Then, as the other charged, Gavin sidestepped with perfect ease, and, when the beach-comber wheeled clumsily to face him, threw one foot forward and at the same time pushed the larger man's shoulder violently with his open palm. It was a repetition of the "leverage theory" Gavin had so recently been expounding to his antagonist. It caught the lunging giant at precisely the right non-balance angle, as he was turning about. And, for the second time, the beach-comber sat down on the trampled sand, with unexpected suddenness and force.

Gavin Brice laughed aloud, with boyish mischief, and stood back, waiting for the cursing madman to scramble to his feet again. But, as the beach comber leaped up—and before he could get fairly balanced on his legs—another foot-and-palm maneuver sent him sprawling.

This time the puffing and foaming and insanely-badgered man did not try at once to rise. Instead, his hand whipped back to his thigh.

"My clumsy friend," Brice was saying, pleasantly, "I'm afraid you'll never win that watch. Shall we call it a day and quit? Or—"

He broke off with an exclamation of genuine wrath. For, with astonishing swiftness, the big hand had flown to the hip of the ragged trousers, had plucked a short-bladed fishing knife from its sheath, and had hurled it, dexterously, with the strength of a catapult, straight at his smiling adversary's throat.

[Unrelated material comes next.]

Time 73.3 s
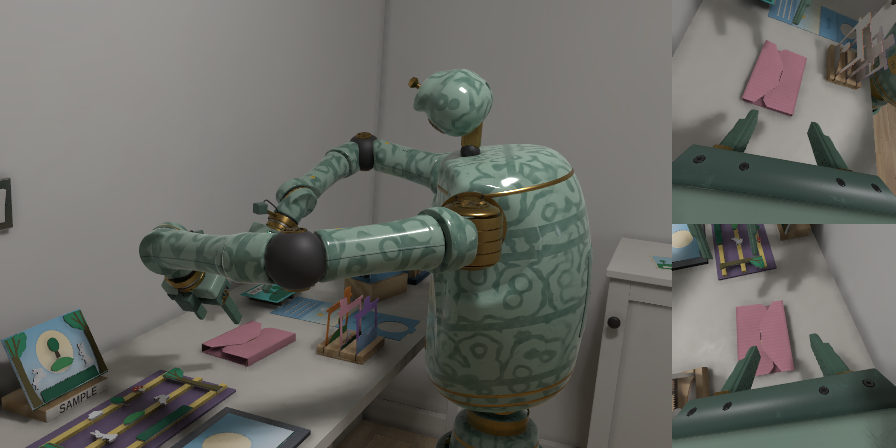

The sub-tropic beach comber and the picaroon acquire nasty tricks with knives, and have an uncanny skill at their use.

Brice twisted to one side, with a sharp suddenness that all but threw his back out of joint. The knife whizzed through the still air like a great hornet. The breath of its passage fanned Gavin's averted face, as he wrenched his head out of its path.

The collie had watched the supposed gambols of the two men with keen, but impersonal, interest. But here at last was something he could understand. Instinct teaches practically every dog the sinister nature of a thrown object. The man on the ground had hurled something at the man whom the collie had begun to love. That meant warfare. To the canine mind it could mean nothing else.

And, ruff a-bristle and teeth bared, the dog flew at the beach comber. The latter had followed his throw by leaping to his feet. But, as he rose, the collie was at him. For an instant, the furry whirlwind was snarling murderously at his throat, and the man was beating convulsively at this unexpected new enemy.

Then, almost before the collie could slash to the bone one of the hairy big hands that thrust him backward, Gavin Brice had reached the spot in a single bound, had shoved the dog to one side and was at the man.